Vers la fin des années 2000, des recherches de l’université des sciences appliquées de Rotterdam démontrent que l’on peut déduire certaines caractéristiques physiques grâce à l’ADN d’une personne : la couleur de peau, des yeux, des cheveux, la morphologie du visage… Toutes ces informations sont compilées dans notre ADN.
De nombreux pays, dont la France, l’Espagne, les Etats-Unis et les Pays-Bas, ont déjà décidé de mettre à profit ces découvertes dans le cadre d’enquêtes criminelles.

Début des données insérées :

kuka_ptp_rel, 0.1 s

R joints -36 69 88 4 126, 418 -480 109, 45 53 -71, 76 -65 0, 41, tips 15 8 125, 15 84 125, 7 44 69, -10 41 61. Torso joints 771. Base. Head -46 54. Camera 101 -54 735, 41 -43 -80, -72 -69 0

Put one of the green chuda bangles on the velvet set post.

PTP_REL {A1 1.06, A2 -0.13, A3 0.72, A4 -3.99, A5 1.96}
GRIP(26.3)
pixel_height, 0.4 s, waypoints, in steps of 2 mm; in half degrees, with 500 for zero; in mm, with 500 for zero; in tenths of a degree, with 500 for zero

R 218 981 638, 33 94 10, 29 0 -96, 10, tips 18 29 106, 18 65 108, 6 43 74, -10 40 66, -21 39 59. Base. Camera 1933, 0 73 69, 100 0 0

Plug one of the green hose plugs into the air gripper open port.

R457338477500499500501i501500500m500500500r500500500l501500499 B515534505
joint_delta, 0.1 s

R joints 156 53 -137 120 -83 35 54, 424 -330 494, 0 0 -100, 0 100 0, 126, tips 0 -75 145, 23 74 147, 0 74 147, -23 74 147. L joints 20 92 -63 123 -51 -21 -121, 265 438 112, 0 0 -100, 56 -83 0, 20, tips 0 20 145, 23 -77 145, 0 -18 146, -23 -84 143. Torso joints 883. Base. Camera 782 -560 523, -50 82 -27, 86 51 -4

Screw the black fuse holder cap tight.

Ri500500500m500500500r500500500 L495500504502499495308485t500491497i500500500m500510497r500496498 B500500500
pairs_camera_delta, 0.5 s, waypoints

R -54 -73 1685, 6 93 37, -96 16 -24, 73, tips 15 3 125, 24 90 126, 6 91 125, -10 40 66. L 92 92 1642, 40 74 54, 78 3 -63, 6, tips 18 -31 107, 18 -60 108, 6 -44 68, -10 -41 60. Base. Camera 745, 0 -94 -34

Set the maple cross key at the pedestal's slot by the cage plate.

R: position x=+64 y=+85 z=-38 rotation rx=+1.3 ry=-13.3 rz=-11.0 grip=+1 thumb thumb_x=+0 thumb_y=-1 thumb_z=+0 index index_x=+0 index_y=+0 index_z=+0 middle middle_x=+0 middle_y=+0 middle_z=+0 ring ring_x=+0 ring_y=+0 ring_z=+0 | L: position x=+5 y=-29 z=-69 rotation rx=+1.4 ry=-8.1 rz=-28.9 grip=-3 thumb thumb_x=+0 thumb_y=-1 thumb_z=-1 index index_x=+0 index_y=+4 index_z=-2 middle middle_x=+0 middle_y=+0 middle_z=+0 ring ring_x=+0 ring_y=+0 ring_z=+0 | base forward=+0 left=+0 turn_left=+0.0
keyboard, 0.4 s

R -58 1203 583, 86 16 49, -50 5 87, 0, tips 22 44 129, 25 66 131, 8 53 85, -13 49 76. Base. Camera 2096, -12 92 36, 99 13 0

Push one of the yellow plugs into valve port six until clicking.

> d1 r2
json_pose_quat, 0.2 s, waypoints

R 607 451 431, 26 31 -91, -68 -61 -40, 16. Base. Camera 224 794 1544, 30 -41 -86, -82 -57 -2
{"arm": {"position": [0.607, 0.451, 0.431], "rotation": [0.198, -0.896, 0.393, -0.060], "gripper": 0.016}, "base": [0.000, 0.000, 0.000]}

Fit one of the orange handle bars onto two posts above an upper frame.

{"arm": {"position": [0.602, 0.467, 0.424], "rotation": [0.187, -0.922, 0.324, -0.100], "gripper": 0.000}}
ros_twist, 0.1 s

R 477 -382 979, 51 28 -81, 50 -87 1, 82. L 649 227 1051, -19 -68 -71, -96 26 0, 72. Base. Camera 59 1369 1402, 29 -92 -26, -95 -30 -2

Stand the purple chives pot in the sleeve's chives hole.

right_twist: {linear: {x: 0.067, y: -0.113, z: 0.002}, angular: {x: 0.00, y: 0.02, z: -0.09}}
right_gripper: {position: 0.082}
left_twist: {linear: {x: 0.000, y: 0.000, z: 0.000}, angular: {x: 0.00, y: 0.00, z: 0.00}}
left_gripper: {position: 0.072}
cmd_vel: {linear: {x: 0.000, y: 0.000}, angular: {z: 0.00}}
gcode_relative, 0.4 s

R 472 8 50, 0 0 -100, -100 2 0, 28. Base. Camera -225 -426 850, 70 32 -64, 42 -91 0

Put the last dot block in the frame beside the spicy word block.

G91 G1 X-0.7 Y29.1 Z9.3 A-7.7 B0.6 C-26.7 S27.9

Des recherches sont toujours en cours, et les scientifiques espèrent, à terme, pouvoir établir un portrait-robot le plus précis grâce à l’ADN. Il prendrait en compte la forme des yeux, l’écart entre les yeux, l’âge, la corpulence, etc.
A cette fin, le consortium européen VISAGE (VISible Attributes Through GEnomics) a été créé. Il a pour objectif d’accélérer la réalisation et la mise en place de portraits robots à partir de traces biologiques.
Le consortium est composé de 13 partenaires issus d’institutions académiques, policières et judiciaires de 8 pays européens dont la France via le Service National de Police Scientifique (SNPS ex. INPS).
Couplé à l’intelligence artificielle, l’ADN pourrait permettre une identification très rapide et très fiable de suspects ou d’auteurs de crime, facilitant ainsi le travail de nos forces de l’ordre tout en amenant plus de confort aux victimes.
Sans oublié l’aide à la résolution des « cold cases », affaires judiciaires classées sans suite car non élucidées.